We’ve all been in a scenario where we feel the need to just let out all the negative energy that usually points inward and causes us to self-destruct. I’ve been told by my tarot card reading friend that this is due to planetary alignment and obviously, she’s right. It’s the planet’s fault that we are confused, frazzled, depressed, frustrated, prone to typos, unlucky in love, and perpetually angry. It has nothing to do with us or our decisions. It also has nothing to do with the fact that the world is genuinely insane and seems to show no sign of slowing down on this non-stop path to certain destruction…but I digress. So pick a day, preferably one where you know there will be no distractions or roommates to have you committed, and come break down with me.
Step One: Grab Some Wine
This is open to whatever preferences you have, but I’ve found wine to be more socially acceptable than seltzers or brown liquor. Vodka works too, but you’re probably gonna get fighty and confrontational rather than weepy and pathetic, so wine it is. Something cheap too, you’re not gonna want anything more expensive than like $6. Coppola? In this economy? I don’t think so. And I know what you’re going to say — drinking alone is a slippery slope, and for most instances, you’d be right. But are you alone if you have your various personalities with you?
Step Two: Choose a Worthy Cause
You can’t just blame it on the month we’re in or blame it on the fact that it’s too cold to leave your non-central-heating having apartment. You can’t even really blame it on the fact that the days are only about 6 hours long. If you’re about to commit to an ugly cry it better be worth it, otherwise, instead of feeling better after you’ll feel even more shame and self-loathing. This is only for family and friend problems or a death. Significant others and jobs do not deserve your cry day. Most of your friends and family don’t either, but we can’t choose all our triggers. If you’re wondering why I didn’t put this step first, it’s because I believe in planning ahead.
Step Three: Instigate
My go to is usually a sad song playlist. It’s gotten to the point where I can’t hear “To Build a Home” or any of the songs featured in Scrubs without having an automatic tear duct pavlovian response. And I don’t care, because that means I’m a genius and my method works. My stress response is usually to shut down and lose hair, so I’m basically a stone cold bitch in most situations as long as there are no piano ballads in the background. Word to the wise: those Disney/Pixar “try not to cry” challenges work just as well, but be careful because we’re trying to get you to cry over your situation, not the toys in an incinerator.
Step Four: Let It Out
Cry bitch. Go full ugly cry. Cry so hard you feel the need to see your own reflection. Fight that urge people, this is not the time for vanity. I promise you will not look cinematic, you’ll look like shit, except now you’ll be crying over the fact that for some reason your makeup’s not running so this doesn’t count, and now you’re just faking your tears so you can get some black ones. Hypothetically. Also do not call your friends when you’re in this space. That’s for legitimate panic attacks and needing someone to breathe out loud with you so you don’t hyperventilate. Only call your friends if they know the score and are prepared to listen and/or provide moral support while you wail like a possum stuck in a rat trap.
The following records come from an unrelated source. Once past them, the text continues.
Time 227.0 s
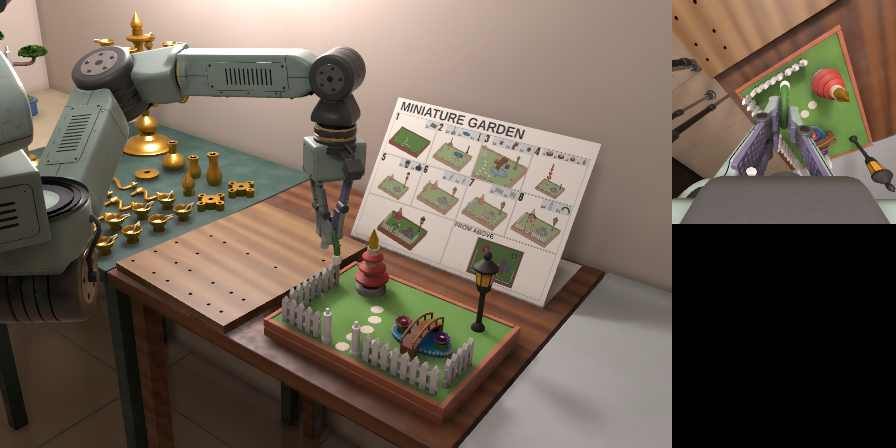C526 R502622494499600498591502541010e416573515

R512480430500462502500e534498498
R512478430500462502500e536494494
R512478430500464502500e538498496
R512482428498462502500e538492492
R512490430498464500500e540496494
You’re going to want to squeeze every last tear out because once you do, all your serotonin will come rushing in like white cells to a virus, and you’ll experience the weirdest rush of endorphins you’ve ever gotten. You might even get in a laughing fit. This is when you take a deep breath, start in on the snacks, and revel in how much better you feel and how much clearer your head is.
Miscellaneous Tips:
Do not start snacking until the tears cease naturally. Chocolate and/or chicken nuggets are numbing agents, and we are committed to feeling everything and anything right now. If crying persists for more than a half hour OR if no tears are coming at all, I suggest an activity. I prefer the treadmill. And yes, I bring the chardonnay with me (sauvignon blanc is for cooking not crying). Do you know how many people in my building have seen me on the treadmill either running as fast as possible or high-incline walking while fully crying with wine in my hand? It’s probably a 1:1 ratio. No, I’m not ashamed, it keeps them away from me, which is what you want in a neighbor. Also, try not to do this too many times otherwise, you’ll become invested in your own sadness, and that’s a guaranteed descent into madness. This is an annual practice, biannual if you’re in truly dire straits.
Take a deep breath, we did it, we got everything that felt like shit off our chest, and now it’s time to get our teeth kicked in by whatever this year throws at us. Oh, and take an Advil because you just took in a bottle of wine and all the dairy your heart needed, so now your stomach is mad at you. You’re welcome!